Before using code patterns, verify installed versions match. If versions differ:

Python: pip show <package> then help(module.function) to check signatures
CLI: <tool> --version then <tool> --help to confirm flags

If code throws ImportError, AttributeError, or TypeError, introspect the installed package and adapt the example to match the actual API rather than retrying.

VCF Statistics

Generate statistics and quality metrics using bcftools.

Statistics Tools

Command	Purpose
`bcftools stats`	Comprehensive variant statistics
`bcftools gtcheck`	Sample concordance and relatedness
`bcftools query`	Custom summaries

bcftools stats

Goal: Generate comprehensive variant statistics including counts, Ti/Tv ratio, and quality distributions.

Approach: Run bcftools stats and parse section-tagged output lines (SN, TSTV, AF, QUAL, DP).

"How many variants are in this VCF?" → Compute summary counts, substitution types, and quality distributions from variant records.

Basic Statistics

bash

bcftools stats input.vcf.gz > stats.txt

View Key Metrics

bash

bcftools stats input.vcf.gz | grep "^SN"

Output sections:

SN - Summary numbers
TSTV - Transitions/transversions
SiS - Singleton stats
AF - Allele frequency distribution
QUAL - Quality distribution
IDD - Indel distribution
ST - Substitution types
DP - Depth distribution

Summary Numbers (SN)

bash

bcftools stats input.vcf.gz | grep "^SN" | cut -f3-

Reports:

Number of samples
Number of records
Number of SNPs
Number of indels
Number of multiallelic sites
Number of multiallelic SNPs

Transition/Transversion Ratio

bash

bcftools stats input.vcf.gz | grep "^TSTV"

Expected Ti/Tv ratio:

Whole genome: ~2.0-2.1
Exome: ~2.8-3.3

Per-Sample Statistics

bash

bcftools stats -s - input.vcf.gz > per_sample.txt

Compare Two VCFs

bash

bcftools stats input1.vcf.gz input2.vcf.gz > comparison.txt

Region-Specific Stats

bash

bcftools stats -r chr1:1000000-2000000 input.vcf.gz > region_stats.txt

Exome Statistics

bash

bcftools stats -R exome.bed input.vcf.gz > exome_stats.txt

Plotting Statistics

Goal: Visualize variant statistics as publication-quality plots.

Approach: Pipe bcftools stats output to plot-vcfstats to generate PDF and PNG plots.

Generate Plots

bash

bcftools stats input.vcf.gz > stats.txt
plot-vcfstats -p output_dir stats.txt

Creates:

output_dir/summary.pdf
Individual PNG files

Comparison Plots

bash

bcftools stats file1.vcf.gz file2.vcf.gz > comparison.txt
plot-vcfstats -p comparison_dir comparison.txt

bcftools gtcheck

Goal: Verify sample identity and detect sample swaps by comparing genotype concordance.
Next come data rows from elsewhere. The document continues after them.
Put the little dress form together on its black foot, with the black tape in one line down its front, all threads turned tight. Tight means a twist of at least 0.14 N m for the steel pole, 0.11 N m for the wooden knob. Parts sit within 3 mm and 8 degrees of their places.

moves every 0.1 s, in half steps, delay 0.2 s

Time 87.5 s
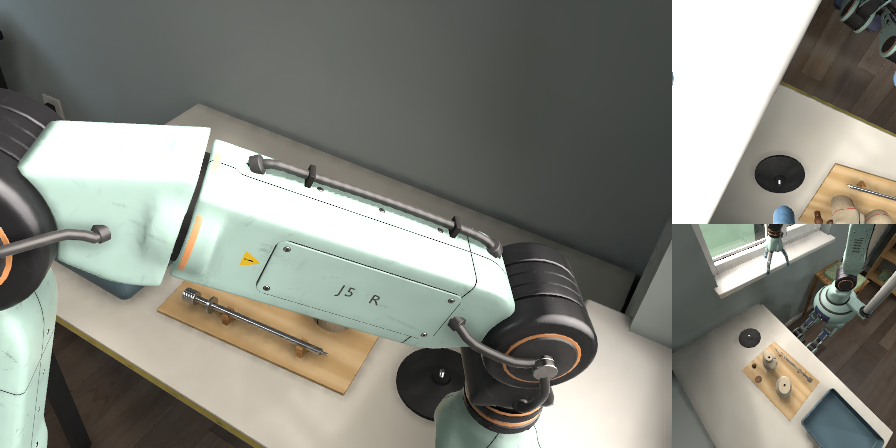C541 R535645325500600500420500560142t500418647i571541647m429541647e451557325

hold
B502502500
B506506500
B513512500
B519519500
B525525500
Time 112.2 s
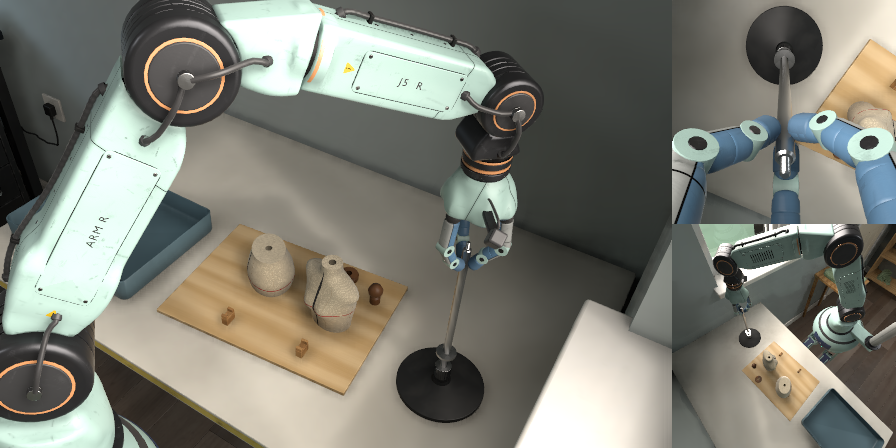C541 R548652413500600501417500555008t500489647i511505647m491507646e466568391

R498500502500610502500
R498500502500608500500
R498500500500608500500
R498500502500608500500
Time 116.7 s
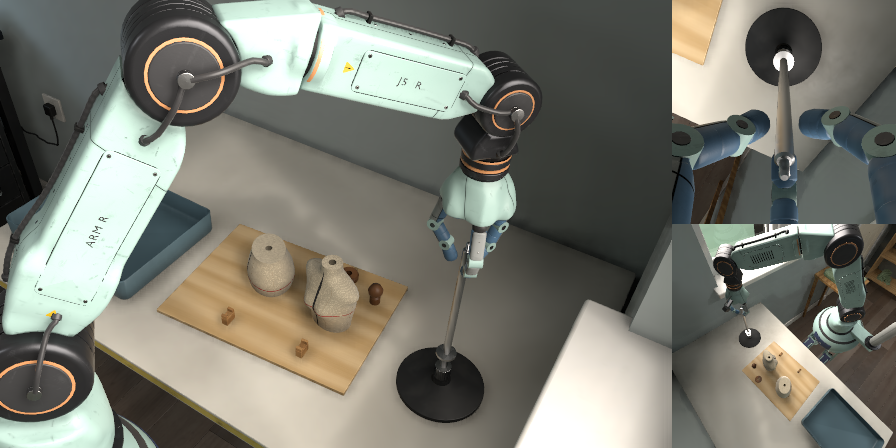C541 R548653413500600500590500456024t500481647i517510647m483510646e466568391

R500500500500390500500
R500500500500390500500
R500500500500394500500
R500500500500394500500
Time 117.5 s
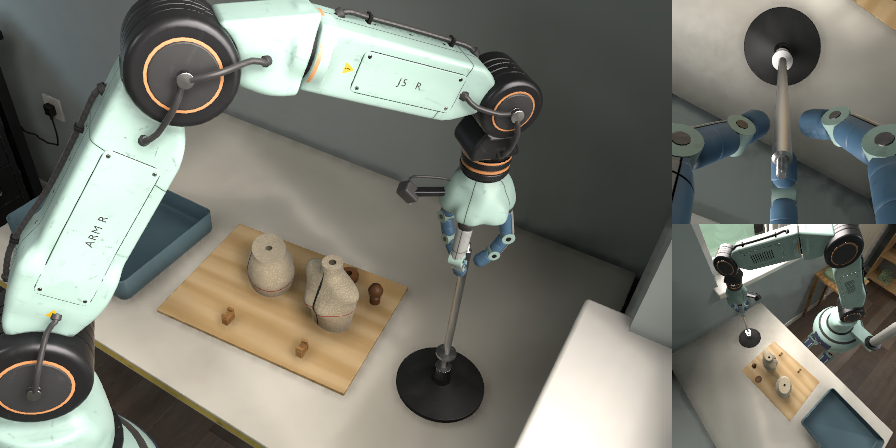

Approach: Use bcftools gtcheck to compute pairwise discordance rates between samples or against a reference panel.

Check Sample Identity

bash

bcftools gtcheck -g reference.vcf.gz query.vcf.gz

Reports concordance between samples.

Detect Sample Swaps

bash

bcftools gtcheck -G 1 input.vcf.gz > relatedness.txt

Compares all samples pairwise.

Output Format

DC  0  sample1  sample2  0.95  1234  1200

Fields:

DC: Data type (discordance)
Index
Sample 1
Sample 2
Discordance rate
Sites compared
Discordant sites

Check Against Reference Panel

bash

bcftools gtcheck -g 1000genomes.vcf.gz unknown_sample.vcf.gz

Quick Statistics with Query

Goal: Compute targeted summary statistics using bcftools query and shell tools.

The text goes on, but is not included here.